The rebellion, which soon developed into a guerrilla war of the kind the Kandyans had fought against European powers for centuries, was centred on the Kandyan nobility and their unhappiness with developments under British rule since 1815. However it was the last uprising of this kind and in the Uva Province a scorched earth policy was pursued, which included the killing of cattle and other livestock, the destruction of private property (including homes and stocks of salt) and the burning of rice paddies. In the rebellion, more than 10,000 Sinhalese were killed. In addition to the scorched earth policies, the colonial government also confiscated properties owned by insurgents. The British Crown annexed the Kingdom of Kandy to British Ceylon in 1817.

===Reform and reconstruction (1833–1850)===

A group of British appointed Kandyan chiefs, with John Penry Lewis, Government Agent, Central Province in 1905

Following the suppression of the Uva Rebellion, the Kandyan peasantry was stripped of their lands by the Crown Lands (Encroachments) Ordinance No. 12 of 1840 (sometimes called the Crown Lands Ordinance or the Waste Lands Ordinance), a modern enclosure movement and reduced to penury. The British found that the uplands of Sri Lanka were very suited to coffee, tea and rubber cultivation, and by the mid-19th century Sri Lankan tea had become a staple of the British market, bringing great wealth to a small class of European tea planters. To work the estates, the planters imported large numbers of Tamil workers as indentured labourers from south India, who soon made up 10% of the island's population. These workers lived in harsh conditions and were accommodated in line rooms, not very different from cattle sheds.

The British colonial government favoured the semi-European Burghers, certain high-caste Sinhalese and the Tamils who were mainly concentrated to the north of the country while ignoring the other ethnic groups on the island. Nevertheless, the British also introduced democratic elements to Sri Lanka for the first time in its history. The Burghers were given some degree of self-government as early as 1833. It was not until 1909 that constitutional development began with a partly elected assembly, and not until 1920 that elected members outnumbered official appointees. Universal suffrage was introduced in 1931, over the protests of the Sinhalese, Tamil and Burgher elite who objected to the common people being allowed to vote.

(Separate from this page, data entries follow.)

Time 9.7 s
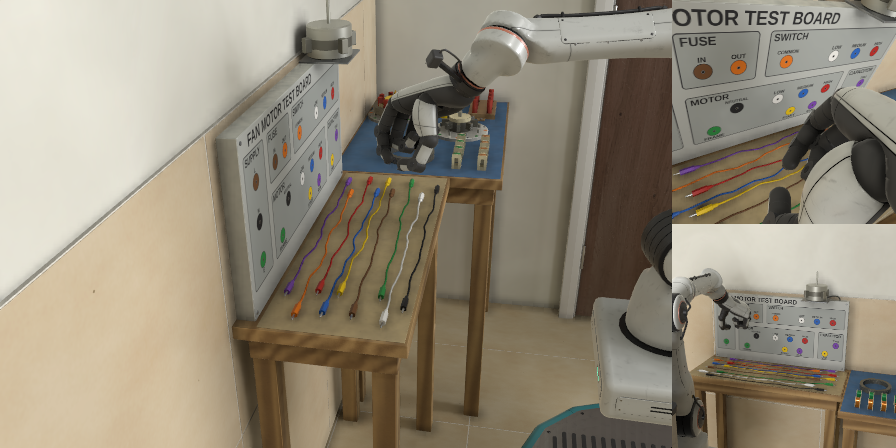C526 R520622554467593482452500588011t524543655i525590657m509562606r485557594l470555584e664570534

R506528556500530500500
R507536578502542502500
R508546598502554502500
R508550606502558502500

===Plantation economy (1850–1910)===
Sivasundaram argues, reinforcing the analysis first made by famed local historian, G.C. Mendis in his book, Ceylon Under the British, that the British used geographical knowledge to defeat the Kandyan holdouts in the mountainous and jungle areas in the centre of Ceylon. They used local informants and British surveyors to map the island, and then built a network of roads to open the central region. This made possible export production of plantation agriculture, as well as tighter military control.

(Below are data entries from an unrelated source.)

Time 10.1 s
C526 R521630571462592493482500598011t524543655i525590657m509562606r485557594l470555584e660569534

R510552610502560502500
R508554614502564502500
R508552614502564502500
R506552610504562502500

With its trading ports of Trincomalee and Colombo, the colony was one of the very few sources of cinnamon in the world. The spice was extremely valuable, and the British East India Company began to cultivate it in 1767, but Sri Lanka remained the main producer until the end of the 18th century.

The laying of the railway was carried out during the Governorship of Sir Henry Ward. Other major works of the British include road-building projects and the establishment of coffee and tea plantations, hospitals, and maternity homes.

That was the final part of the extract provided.